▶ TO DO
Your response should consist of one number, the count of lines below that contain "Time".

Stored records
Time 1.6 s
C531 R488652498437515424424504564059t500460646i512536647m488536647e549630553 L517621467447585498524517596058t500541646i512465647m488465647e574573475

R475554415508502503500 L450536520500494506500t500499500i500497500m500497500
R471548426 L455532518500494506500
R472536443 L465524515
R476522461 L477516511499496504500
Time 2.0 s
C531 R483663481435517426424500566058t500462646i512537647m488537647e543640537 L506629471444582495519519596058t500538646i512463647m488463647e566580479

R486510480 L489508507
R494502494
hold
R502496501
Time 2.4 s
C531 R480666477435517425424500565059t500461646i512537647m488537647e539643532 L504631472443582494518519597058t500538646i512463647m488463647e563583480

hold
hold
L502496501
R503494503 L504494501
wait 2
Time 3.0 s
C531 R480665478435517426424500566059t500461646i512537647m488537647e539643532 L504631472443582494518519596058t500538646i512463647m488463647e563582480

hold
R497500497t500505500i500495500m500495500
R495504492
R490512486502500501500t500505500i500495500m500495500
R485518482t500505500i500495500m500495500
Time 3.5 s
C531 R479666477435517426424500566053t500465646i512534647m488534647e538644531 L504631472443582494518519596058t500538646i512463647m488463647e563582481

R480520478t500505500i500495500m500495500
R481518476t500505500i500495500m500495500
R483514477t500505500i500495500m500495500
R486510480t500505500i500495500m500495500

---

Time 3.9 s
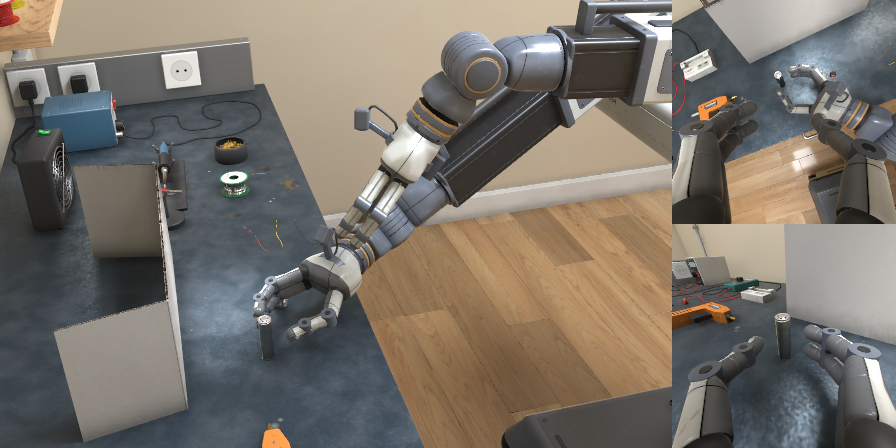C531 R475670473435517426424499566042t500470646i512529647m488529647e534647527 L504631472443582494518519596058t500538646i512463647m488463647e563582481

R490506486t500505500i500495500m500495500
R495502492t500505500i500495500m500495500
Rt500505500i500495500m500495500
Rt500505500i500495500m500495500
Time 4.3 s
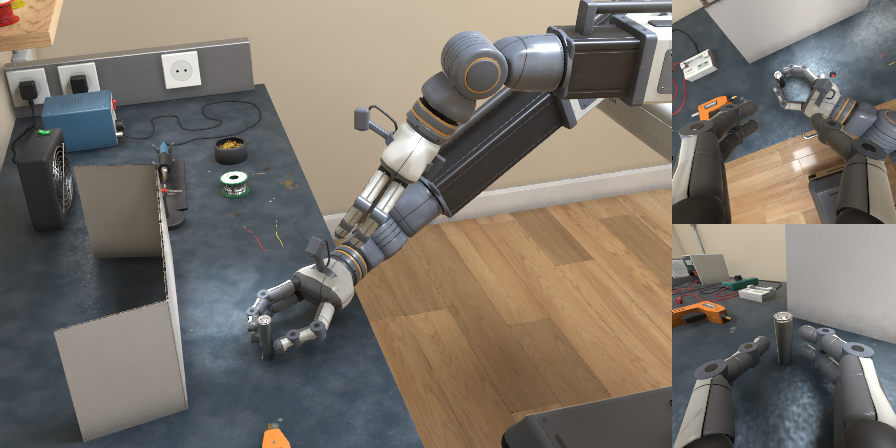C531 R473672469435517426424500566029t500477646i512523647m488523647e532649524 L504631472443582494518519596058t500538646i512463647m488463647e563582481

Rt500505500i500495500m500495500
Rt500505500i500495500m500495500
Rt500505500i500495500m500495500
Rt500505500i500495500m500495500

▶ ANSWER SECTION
7